John E. McDonough, a professor of public health practice at the Harvard School of Public Health and former Massachusetts State representative, said that a recent high-profile merger between Mass General Hospital and Brigham and Women’s systems may have led Dana Farber — which competes with the two — to feel left behind.

“That left Dana Farber with their special dating relationship with Brigham and Women’s kind of standing to the side and wondering, ‘Well, what are we? Chopped liver? What about us?’” McDonough said.

Mass General Brigham — the merged system — recently announced on March 18 its own $400 million investment in developing its own cancer center, particularly renovating existing buildings to increase outpatient space. Many saw the announcement as a response to Dana Farber’s own expansion plans.

Paul Hattis, senior fellow at health care nonprofit the Lown Institute, said the new cancer center could draw revenue away from less prestigious, but essential smaller hospitals.

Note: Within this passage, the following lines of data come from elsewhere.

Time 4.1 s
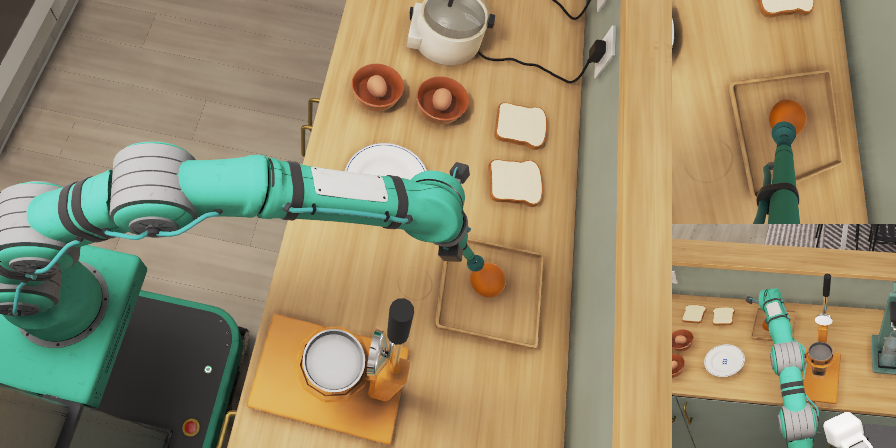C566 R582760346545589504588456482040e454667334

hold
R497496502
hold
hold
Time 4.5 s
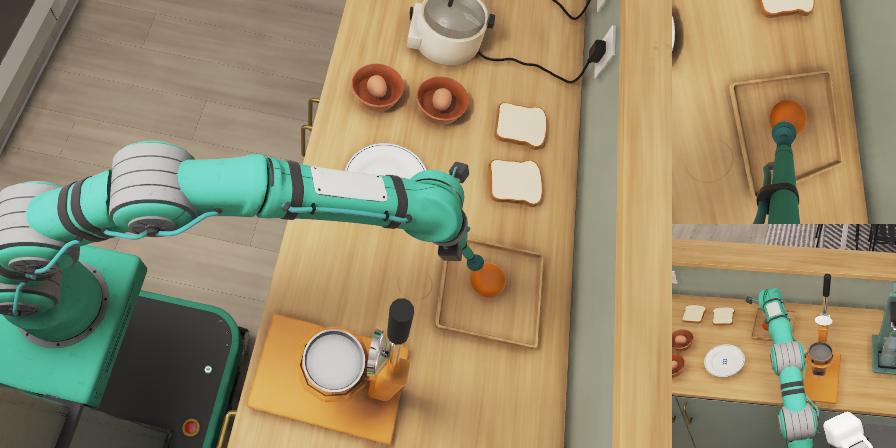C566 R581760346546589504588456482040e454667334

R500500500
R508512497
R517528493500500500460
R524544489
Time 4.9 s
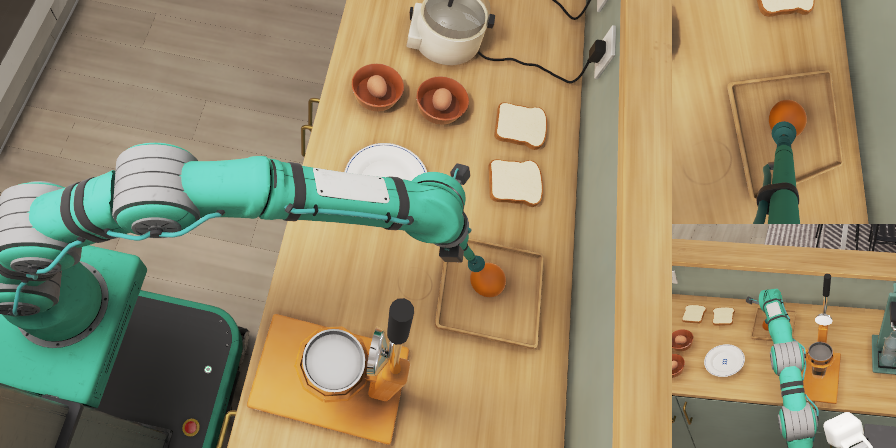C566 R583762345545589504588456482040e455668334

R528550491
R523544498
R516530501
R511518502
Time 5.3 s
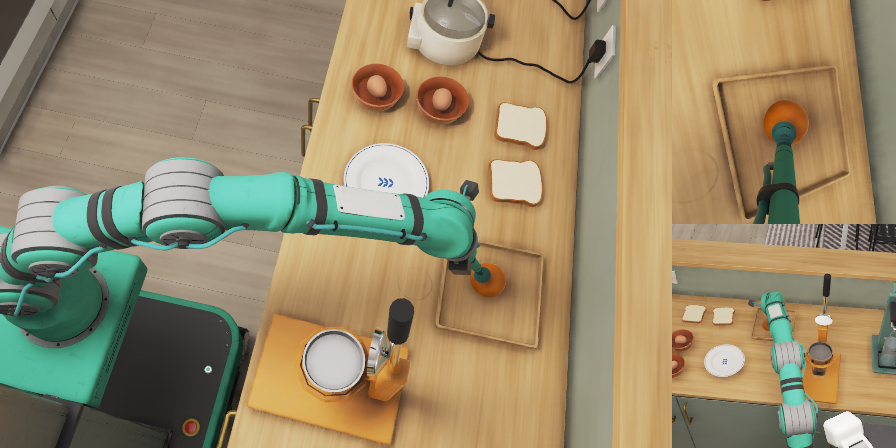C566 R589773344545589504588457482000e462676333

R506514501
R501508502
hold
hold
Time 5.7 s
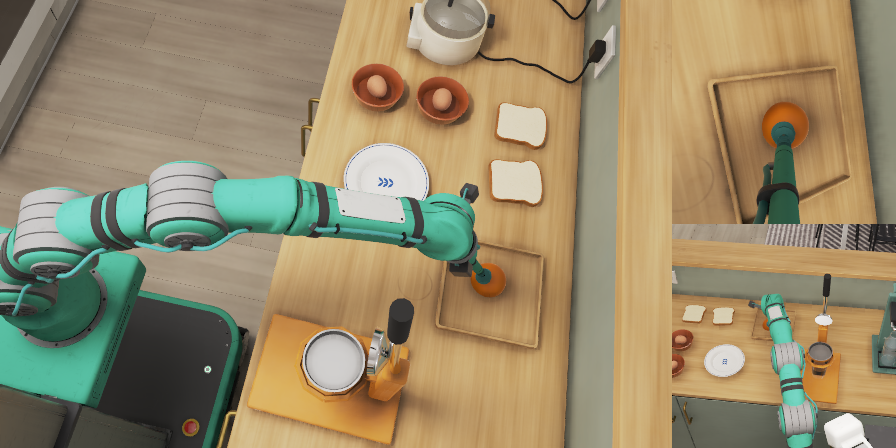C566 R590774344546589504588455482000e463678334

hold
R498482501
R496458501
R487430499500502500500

“They predicted in the first year, about $93 million of patient revenue moving away from those hospitals to Dana Farber,” Hattis said, referring to a report by the HPC.

“We already have a system of haves and have-nots in the States,” he added. “I’m worried that as they draw revenue away from some of the other hospitals, including some of the have-nots, it could destabilize some of them.”

Dana Farber’s new hospital would be eligible for higher reimbursements from Medicare under a federal rule, adding to the potential financial gain.

“Designated cancer hospitals are able to charge the federal government the way that hospitals used to be able to do in the 60s and 70s. Whatever their costs are, they send the bills to the Centers for Medicare, Medicaid services, and they get paid,” McDonough said.

That’s in contrast to its current cancer unit at Brigham and Women’s, which does not get access to the higher reimbursement rates.

Given a list of criticisms made by healthcare experts for this article, a spokesperson for Dana Farber declined to comment. A spokesperson for Beth Israel did not respond to a request for comment.

“I do not think that the condition that the DPH wrote is a satisfactory one to constrain the additional — call it cost growth, and revenue flow that could result,” Hattis added.

Hattis, McDonough, and Berwick each worried that the cancer center represented more the competition for dominance between Boston’s largest hospital systems rather than a real benefit to the public.

“Just understand that it starts with each organization’s self interest. What’s in it for them?” McDonough said.

“These are proud institutions that have, in all cases, done terrific work, but they have a lot of trouble coming up with shared solutions that serve the interests of the public at large,” Berwick said. “They serve institutional interests.”